Dr Raghib Ali also suggested that focusing on other factors like people's jobs and housing conditions would help more people.

And Equalities Minister Kemi Badenoch said higher transmission rates among BAME groups appeared to be down to "a range of socio-economic and geographical factors", including exposure at work, population density and household composition, as well as pre-existing health conditions.

Government analysis published in August found people of Bangladeshi ethnicity had about twice as high a risk of death, external from Covid-19 as white British people.

People of Chinese, Indian, Pakistani, other Asian, black Caribbean and other black ethnicity had between a 10% and 50% higher risk of death when compared with white British people.

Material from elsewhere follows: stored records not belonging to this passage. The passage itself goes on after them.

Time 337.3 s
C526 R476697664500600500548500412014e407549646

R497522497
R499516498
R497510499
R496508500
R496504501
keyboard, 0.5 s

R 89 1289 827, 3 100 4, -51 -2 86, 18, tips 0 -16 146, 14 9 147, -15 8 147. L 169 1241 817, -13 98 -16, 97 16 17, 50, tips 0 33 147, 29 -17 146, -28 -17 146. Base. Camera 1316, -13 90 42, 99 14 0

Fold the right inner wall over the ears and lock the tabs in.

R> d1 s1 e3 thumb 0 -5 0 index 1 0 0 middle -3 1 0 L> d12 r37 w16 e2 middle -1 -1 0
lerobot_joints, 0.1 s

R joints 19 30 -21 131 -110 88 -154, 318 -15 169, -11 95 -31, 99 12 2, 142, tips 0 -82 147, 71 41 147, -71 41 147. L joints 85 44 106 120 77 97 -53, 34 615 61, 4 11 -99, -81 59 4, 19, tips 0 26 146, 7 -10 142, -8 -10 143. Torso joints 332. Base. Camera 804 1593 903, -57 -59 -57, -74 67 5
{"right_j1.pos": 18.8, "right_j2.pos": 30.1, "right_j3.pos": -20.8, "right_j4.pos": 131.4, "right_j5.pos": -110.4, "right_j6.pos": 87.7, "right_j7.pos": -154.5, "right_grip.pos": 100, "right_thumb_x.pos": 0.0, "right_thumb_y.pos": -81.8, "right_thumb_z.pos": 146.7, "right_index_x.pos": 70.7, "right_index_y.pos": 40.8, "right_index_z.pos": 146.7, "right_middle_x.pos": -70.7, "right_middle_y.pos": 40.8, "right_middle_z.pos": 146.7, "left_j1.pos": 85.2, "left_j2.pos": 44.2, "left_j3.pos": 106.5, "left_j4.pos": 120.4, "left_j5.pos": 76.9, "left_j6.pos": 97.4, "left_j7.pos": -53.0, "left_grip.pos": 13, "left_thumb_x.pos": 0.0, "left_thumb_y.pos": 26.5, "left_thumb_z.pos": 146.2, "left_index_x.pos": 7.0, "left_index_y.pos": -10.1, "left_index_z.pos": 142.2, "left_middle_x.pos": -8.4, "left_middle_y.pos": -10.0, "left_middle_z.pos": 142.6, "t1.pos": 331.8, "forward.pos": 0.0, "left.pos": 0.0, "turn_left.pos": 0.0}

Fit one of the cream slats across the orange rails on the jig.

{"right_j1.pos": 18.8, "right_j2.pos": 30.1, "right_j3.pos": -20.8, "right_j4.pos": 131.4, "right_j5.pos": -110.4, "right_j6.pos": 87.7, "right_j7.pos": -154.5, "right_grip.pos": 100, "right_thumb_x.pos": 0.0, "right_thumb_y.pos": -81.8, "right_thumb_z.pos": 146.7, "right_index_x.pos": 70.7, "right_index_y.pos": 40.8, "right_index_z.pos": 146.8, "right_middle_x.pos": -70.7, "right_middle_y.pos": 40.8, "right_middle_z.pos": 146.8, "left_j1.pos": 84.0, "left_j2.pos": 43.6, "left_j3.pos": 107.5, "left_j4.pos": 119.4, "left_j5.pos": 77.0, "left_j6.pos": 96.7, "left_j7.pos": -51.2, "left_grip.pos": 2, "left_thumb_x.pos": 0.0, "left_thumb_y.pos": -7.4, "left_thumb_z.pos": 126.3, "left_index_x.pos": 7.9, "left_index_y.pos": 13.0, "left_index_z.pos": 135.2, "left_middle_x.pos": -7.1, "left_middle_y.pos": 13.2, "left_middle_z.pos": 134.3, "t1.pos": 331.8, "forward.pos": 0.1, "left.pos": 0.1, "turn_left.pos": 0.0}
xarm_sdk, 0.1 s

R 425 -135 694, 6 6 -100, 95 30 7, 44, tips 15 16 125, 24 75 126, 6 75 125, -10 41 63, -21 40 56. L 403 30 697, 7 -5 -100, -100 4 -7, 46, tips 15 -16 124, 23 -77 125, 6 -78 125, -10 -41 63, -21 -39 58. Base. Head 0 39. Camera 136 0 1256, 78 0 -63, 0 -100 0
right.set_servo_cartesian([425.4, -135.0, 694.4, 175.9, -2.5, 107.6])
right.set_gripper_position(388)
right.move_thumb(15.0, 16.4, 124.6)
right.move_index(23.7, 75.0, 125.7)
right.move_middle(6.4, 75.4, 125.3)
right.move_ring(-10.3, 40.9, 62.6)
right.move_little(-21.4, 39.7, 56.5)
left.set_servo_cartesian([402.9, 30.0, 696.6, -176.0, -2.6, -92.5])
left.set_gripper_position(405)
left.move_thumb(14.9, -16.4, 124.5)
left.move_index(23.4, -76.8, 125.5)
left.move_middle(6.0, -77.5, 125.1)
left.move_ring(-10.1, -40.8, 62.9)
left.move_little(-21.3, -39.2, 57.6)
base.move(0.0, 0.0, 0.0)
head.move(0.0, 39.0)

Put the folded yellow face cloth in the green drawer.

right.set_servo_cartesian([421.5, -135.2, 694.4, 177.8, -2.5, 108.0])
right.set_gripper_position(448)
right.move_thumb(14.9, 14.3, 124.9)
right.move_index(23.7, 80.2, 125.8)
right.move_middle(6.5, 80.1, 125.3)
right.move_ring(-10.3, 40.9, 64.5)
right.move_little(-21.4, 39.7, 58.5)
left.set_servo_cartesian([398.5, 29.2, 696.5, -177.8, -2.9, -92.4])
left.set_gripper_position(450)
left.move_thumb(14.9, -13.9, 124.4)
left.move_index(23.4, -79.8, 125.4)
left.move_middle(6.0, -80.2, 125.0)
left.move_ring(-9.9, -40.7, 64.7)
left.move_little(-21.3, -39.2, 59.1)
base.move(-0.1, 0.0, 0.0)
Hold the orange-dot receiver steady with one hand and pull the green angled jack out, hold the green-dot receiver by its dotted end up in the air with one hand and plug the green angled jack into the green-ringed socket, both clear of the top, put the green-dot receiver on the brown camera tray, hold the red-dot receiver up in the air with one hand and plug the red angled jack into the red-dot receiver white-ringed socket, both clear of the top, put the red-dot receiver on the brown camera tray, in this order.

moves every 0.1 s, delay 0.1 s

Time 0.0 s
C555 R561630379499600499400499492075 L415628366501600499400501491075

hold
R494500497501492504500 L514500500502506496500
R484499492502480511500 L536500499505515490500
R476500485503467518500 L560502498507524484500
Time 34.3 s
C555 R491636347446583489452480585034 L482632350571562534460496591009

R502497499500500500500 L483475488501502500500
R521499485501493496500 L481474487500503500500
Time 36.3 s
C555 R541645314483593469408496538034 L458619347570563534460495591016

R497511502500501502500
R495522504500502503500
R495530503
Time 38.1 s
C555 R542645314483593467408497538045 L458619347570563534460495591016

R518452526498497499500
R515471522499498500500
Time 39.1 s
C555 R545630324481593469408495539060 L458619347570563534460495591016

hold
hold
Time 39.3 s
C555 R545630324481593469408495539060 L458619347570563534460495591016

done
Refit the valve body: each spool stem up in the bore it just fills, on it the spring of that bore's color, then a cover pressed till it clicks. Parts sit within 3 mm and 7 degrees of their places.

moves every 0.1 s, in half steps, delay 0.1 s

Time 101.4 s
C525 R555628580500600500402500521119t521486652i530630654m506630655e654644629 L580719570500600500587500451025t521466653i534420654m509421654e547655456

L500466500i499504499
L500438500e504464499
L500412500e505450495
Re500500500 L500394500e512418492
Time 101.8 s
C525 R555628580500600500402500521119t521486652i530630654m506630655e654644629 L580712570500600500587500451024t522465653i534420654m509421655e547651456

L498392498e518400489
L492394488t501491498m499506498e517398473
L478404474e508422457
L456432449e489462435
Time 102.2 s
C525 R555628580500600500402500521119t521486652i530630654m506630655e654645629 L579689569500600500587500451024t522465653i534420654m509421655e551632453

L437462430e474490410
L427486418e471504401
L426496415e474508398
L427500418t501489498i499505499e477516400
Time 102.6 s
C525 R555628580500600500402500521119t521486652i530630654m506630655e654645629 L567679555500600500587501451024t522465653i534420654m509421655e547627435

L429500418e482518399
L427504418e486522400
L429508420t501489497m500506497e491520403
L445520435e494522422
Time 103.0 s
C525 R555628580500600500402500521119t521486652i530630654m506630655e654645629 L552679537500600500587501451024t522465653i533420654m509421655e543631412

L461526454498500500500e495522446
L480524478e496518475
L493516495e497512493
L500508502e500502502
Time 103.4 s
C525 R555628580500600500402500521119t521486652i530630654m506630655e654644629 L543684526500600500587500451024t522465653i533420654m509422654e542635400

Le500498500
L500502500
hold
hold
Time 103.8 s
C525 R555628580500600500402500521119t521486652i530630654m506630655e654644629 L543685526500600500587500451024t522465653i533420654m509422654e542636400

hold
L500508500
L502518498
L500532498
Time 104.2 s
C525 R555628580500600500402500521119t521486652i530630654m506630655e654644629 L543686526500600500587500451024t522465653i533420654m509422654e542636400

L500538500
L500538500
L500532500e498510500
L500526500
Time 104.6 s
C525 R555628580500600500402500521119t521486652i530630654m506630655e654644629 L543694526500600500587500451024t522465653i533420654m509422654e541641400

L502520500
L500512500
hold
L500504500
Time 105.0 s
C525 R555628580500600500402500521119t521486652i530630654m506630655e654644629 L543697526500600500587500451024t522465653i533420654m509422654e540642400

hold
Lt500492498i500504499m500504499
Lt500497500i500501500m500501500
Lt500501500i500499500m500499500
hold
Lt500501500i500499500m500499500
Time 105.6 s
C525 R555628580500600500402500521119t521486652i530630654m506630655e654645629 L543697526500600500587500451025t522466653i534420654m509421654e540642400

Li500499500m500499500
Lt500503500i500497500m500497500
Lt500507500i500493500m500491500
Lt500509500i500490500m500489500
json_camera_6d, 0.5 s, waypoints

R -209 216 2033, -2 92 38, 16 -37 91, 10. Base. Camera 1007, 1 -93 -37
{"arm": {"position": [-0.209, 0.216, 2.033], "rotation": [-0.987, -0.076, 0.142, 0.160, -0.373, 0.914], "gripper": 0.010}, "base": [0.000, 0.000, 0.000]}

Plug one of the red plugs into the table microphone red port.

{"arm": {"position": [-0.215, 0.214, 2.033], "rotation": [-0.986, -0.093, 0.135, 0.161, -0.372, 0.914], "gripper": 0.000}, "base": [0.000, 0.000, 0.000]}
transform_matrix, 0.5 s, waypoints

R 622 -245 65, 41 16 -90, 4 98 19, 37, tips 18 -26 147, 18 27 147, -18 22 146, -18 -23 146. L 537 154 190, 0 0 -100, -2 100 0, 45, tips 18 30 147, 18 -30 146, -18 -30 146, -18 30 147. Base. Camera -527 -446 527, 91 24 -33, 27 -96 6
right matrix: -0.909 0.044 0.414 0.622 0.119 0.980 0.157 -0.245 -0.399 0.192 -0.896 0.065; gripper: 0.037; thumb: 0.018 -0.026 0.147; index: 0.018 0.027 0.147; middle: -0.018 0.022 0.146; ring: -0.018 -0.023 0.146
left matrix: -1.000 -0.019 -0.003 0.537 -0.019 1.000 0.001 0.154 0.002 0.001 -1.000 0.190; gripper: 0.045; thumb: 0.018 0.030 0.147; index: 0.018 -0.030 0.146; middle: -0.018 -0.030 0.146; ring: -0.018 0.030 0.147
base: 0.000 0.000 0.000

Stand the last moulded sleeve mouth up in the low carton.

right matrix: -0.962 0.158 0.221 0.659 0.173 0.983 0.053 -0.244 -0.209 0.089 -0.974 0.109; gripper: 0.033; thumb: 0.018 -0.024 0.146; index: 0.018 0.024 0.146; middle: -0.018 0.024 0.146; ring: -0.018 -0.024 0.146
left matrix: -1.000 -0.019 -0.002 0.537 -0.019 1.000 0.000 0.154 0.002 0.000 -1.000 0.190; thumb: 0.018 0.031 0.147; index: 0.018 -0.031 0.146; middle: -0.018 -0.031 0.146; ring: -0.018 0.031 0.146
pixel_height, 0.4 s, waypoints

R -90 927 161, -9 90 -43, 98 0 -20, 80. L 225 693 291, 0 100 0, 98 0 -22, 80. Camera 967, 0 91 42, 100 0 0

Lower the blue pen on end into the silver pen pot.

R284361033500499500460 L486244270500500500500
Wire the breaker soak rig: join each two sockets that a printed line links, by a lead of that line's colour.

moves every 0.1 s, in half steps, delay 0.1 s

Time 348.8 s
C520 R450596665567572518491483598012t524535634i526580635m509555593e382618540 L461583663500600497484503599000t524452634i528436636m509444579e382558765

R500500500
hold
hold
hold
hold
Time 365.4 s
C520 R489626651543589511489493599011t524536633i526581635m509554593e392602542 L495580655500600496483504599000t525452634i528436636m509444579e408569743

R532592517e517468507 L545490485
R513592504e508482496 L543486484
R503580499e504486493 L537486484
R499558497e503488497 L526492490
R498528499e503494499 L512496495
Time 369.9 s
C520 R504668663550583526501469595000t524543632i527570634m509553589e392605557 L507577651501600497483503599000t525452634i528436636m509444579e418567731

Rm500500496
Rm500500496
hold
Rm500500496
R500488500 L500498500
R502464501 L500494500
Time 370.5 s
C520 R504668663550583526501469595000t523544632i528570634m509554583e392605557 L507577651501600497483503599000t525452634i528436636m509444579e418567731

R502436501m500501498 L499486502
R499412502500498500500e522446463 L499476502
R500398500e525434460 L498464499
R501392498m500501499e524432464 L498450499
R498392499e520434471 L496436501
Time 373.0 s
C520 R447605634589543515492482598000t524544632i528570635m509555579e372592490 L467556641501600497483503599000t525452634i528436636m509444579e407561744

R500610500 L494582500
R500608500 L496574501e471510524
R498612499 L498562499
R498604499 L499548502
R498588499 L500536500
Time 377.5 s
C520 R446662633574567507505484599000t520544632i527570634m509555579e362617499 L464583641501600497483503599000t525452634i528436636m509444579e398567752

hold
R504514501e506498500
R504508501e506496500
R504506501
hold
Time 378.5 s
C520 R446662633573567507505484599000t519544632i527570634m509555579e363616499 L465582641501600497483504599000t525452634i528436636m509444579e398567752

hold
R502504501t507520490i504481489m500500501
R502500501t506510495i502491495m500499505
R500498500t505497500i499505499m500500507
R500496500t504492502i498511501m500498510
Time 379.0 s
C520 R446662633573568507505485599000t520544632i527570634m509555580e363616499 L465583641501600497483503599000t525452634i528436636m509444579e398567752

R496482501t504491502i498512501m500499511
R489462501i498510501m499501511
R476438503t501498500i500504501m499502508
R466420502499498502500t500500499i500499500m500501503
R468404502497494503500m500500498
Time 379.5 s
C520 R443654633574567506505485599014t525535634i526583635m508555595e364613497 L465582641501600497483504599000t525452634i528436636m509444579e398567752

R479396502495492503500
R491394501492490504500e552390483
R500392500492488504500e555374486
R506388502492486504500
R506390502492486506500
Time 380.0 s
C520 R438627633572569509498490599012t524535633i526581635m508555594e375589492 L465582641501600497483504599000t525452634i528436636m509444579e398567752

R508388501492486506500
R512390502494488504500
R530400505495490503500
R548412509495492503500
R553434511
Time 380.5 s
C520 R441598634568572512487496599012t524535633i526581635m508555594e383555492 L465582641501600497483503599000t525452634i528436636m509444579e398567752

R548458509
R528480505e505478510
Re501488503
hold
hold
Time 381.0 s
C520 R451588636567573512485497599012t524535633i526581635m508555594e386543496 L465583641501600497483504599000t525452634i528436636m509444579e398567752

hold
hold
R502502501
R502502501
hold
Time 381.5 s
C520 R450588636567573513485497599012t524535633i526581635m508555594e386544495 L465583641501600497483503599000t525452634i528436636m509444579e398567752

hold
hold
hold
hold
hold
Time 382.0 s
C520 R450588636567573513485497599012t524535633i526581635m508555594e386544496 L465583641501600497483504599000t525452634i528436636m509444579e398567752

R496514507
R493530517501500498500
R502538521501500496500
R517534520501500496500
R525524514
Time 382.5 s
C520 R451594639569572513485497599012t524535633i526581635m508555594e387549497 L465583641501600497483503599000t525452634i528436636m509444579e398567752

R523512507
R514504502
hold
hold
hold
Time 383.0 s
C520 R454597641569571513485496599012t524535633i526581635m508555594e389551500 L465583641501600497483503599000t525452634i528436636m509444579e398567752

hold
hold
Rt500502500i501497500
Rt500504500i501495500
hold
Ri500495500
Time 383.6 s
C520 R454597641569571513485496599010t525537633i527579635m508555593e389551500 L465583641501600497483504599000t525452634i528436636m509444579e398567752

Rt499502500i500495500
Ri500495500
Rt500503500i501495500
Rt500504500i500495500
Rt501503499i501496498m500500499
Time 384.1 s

In her report, Baroness Lawrence - whose 18-year-old son Stephen was murdered in a racially motivated attack in 1993 - wrote: "Black, Asian and minority ethnic people have been over-exposed, under-protected, stigmatised and overlooked during this pandemic - and this has been generations in the making.

"The impact of Covid is not random, but foreseeable and inevitable, the consequence of decades of structural injustice, inequality and discrimination that blights our society."

The report said BAME workers were more likely than white people to work in "frontline" jobs and come into contact with coronavirus.

When accessing healthcare, there was a "lack of cultural and language-appropriate communication", with patients "not being taken seriously when presenting with symptoms", it added.

BAME people were also "under-represented across the senior leadership of the NHS".

Baroness Lawrence, whose report was commissioned by Labour leader Sir Keir Starmer in April, said BAME groups had "also been subject to disgraceful racism as some have sought to blame different communities for the spread of the virus".

She asked ministers to outline a plan to tackle a rise in hate crime, with party leaders "issuing a joint statement condemning attempts to pit communities against one another".

"Covid-19 has thrived on inequalities that have long scarred British society," Baroness Lawrence, a Labour peer since 2013, said.

A Public Health England report published in June said factors such as racism and health inequality, external may have contributed to an increased risk of BAME communities catching and dying from Covid-19.

Dr Ali said last week that considerations such as occupation, living in crowded housing and having a pre-existing condition explained part of the difference.

However, Ms Badenoch said the risks "remained unexplained for some groups" and promised to report back to MPs at the end of the next quarter with the latest evidence.

A government spokesperson said that "many of the factors identified in the [Labour] report affect non-ethnic groups as well".

It was important to "identify the root causes of the disparities we're seeing and not assume they are evidence of discrimination or unfair treatment in public services like the NHS", they also said.